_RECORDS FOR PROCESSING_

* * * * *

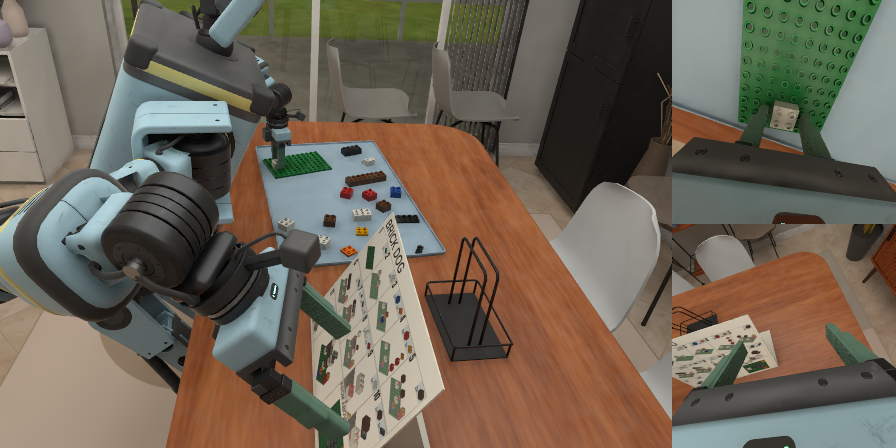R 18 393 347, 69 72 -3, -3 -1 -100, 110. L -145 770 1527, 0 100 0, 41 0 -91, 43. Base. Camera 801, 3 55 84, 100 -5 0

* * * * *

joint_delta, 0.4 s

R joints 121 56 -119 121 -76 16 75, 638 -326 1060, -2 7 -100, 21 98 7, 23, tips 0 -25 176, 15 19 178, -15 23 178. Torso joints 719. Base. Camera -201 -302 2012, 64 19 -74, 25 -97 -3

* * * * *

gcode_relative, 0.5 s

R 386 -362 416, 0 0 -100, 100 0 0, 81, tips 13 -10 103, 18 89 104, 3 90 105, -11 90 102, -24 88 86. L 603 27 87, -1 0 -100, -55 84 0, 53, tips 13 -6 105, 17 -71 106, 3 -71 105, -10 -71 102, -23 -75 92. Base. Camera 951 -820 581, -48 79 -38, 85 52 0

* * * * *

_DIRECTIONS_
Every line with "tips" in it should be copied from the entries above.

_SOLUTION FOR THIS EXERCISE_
R joints 121 56 -119 121 -76 16 75, 638 -326 1060, -2 7 -100, 21 98 7, 23, tips 0 -25 176, 15 19 178, -15 23 178. Torso joints 719. Base. Camera -201 -302 2012, 64 19 -74, 25 -97 -3
R 386 -362 416, 0 0 -100, 100 0 0, 81, tips 13 -10 103, 18 89 104, 3 90 105, -11 90 102, -24 88 86. L 603 27 87, -1 0 -100, -55 84 0, 53, tips 13 -6 105, 17 -71 106, 3 -71 105, -10 -71 102, -23 -75 92. Base. Camera 951 -820 581, -48 79 -38, 85 52 0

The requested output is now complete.